Toda parábola vem iluminar e inspirar nosso modo de seguir e de nos identificar com Jesus; não é uma simples adesão à pessoa de Jesus, mas um enraizamento na vida d’Ele, buscando ali a seiva que vai dar novo sentido à nossa existência.

Radicalidade (e não radicalismo) é a forma de seguir a Jesus. Radicalidade amável e expansiva, pois quem chega às raízes se enraíza na natureza humana de todos.

Sem raízes ninguém fica de pé. Quando o ser humano perde suas raízes, ele se atrofia e seca.

A vida cristã nos pede “ordenas os afetos” que marginalizam ou oprimem. Para dizer “sim” ao seguimento de Jesus e enraizar-nos em uma realidade consistente (sua palavra e vida) é preciso dizer “não” àquelas outras realidades que rompem a comunhão.
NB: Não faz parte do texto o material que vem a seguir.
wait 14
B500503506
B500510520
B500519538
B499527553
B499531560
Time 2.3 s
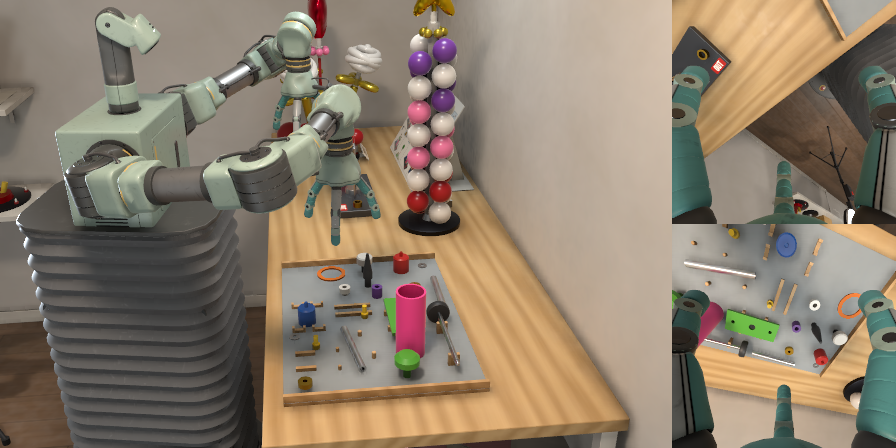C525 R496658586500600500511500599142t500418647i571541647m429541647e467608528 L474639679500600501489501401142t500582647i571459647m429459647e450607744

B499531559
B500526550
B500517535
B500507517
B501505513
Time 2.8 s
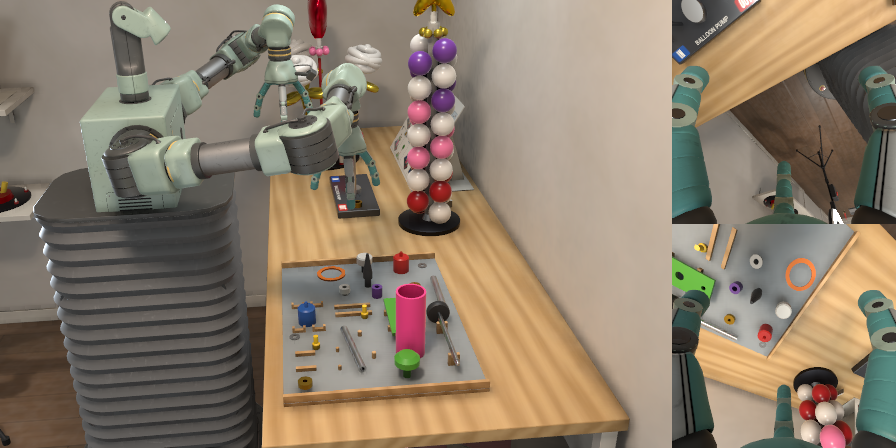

Quem não vive em profundidade fica nas ilusões e quimeras que envenenam a existência.

Amemos a terra na qual estamos semeados como Jesus amou o seu povo. Ter nossas raízes fincadas na história, na realidade do próprio Deus. Compartilhamos a mesma água e o mesmo húmus. Vida nova, que cresce a partir de dentro e a partir de baixo, a partir do oculto.

Algumas vezes o enraizamento supõe estar presente naquelas realidades das quais muitos fogem, e se afastam.

Quem vive em profundidade não tem medo dos contratempos.